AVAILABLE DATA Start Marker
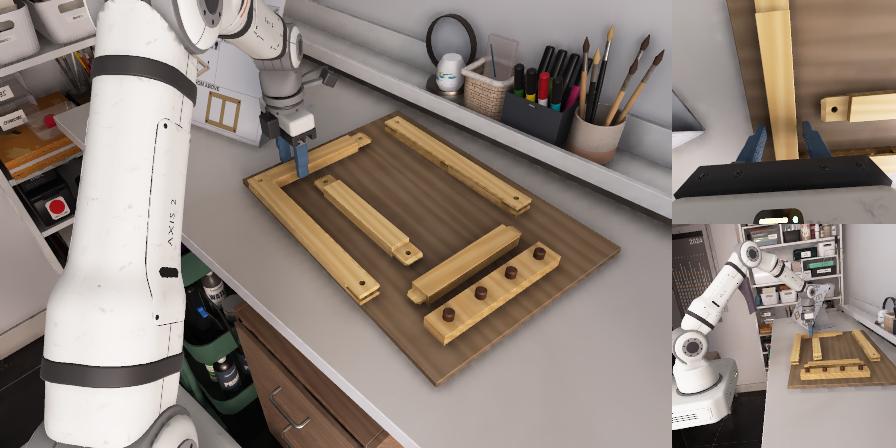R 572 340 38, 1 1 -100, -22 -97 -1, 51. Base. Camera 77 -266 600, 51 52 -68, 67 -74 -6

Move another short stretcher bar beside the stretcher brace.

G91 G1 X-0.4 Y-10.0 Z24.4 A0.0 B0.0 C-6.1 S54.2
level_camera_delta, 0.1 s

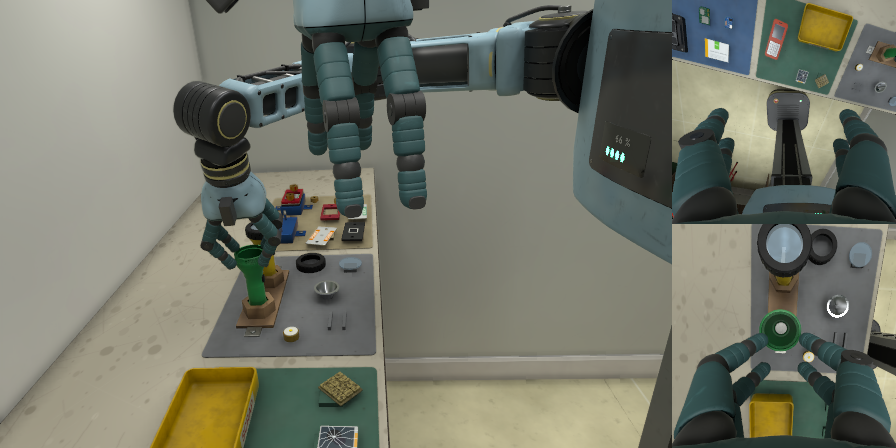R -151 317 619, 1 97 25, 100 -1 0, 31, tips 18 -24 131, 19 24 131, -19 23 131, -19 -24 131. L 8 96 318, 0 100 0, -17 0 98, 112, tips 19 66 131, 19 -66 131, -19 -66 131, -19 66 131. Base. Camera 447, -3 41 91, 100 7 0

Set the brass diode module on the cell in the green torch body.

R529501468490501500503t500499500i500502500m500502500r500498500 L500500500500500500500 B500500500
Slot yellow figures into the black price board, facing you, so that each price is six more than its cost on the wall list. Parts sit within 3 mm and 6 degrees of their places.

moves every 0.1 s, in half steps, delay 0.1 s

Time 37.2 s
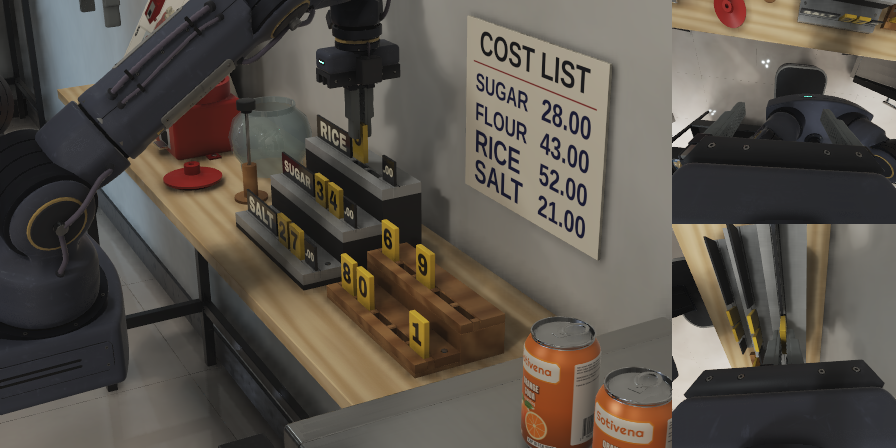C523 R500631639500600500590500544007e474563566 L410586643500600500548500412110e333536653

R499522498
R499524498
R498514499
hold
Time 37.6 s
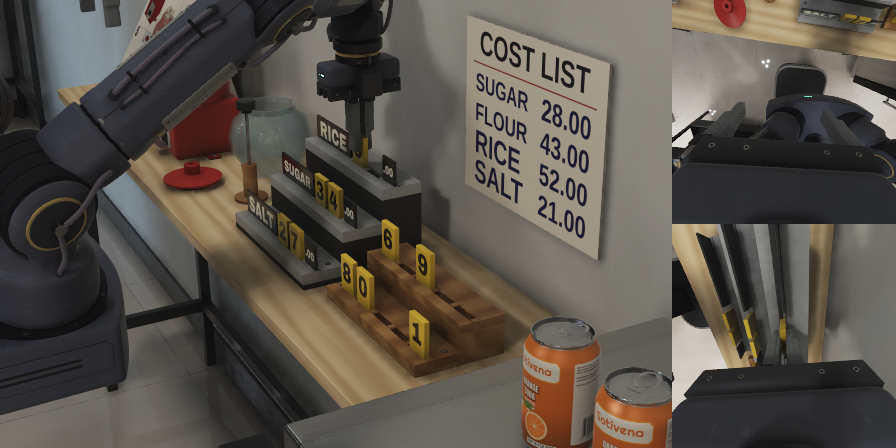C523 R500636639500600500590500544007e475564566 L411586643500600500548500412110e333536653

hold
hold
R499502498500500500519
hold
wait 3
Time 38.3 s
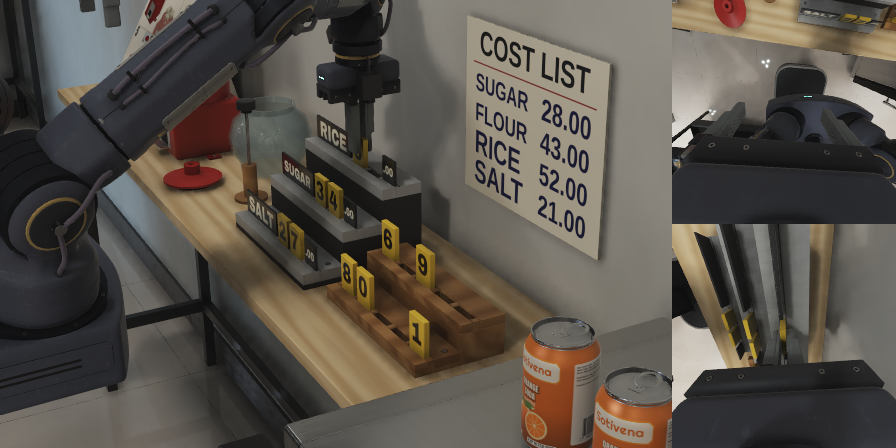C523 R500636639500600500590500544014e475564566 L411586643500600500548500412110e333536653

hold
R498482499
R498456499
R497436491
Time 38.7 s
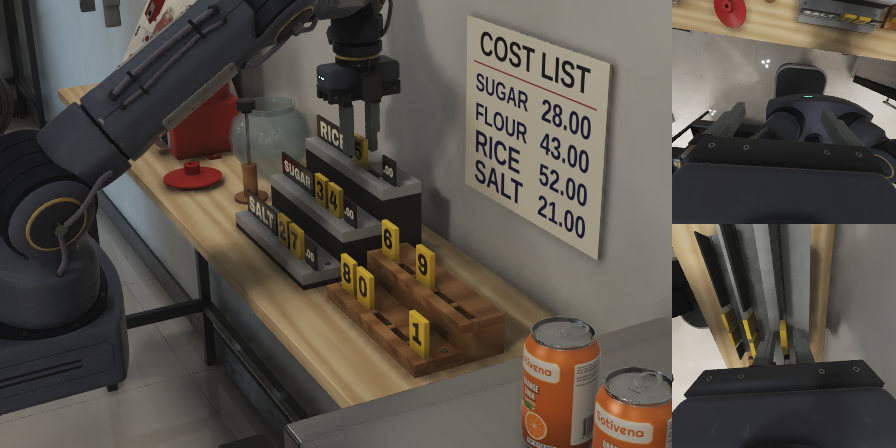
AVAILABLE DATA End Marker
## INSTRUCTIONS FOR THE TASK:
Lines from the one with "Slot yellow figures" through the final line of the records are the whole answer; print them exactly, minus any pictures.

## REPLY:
Slot yellow figures into the black price board, facing you, so that each price is six more than its cost on the wall list. Parts sit within 3 mm and 6 degrees of their places.

moves every 0.1 s, in half steps, delay 0.1 s

Time 37.2 s
C523 R500631639500600500590500544007e474563566 L410586643500600500548500412110e333536653

R499522498
R499524498
R498514499
hold
Time 37.6 s
C523 R500636639500600500590500544007e475564566 L411586643500600500548500412110e333536653

hold
hold
R499502498500500500519
hold
wait 3
Time 38.3 s
C523 R500636639500600500590500544014e475564566 L411586643500600500548500412110e333536653

hold
R498482499
R498456499
R497436491
Time 38.7 s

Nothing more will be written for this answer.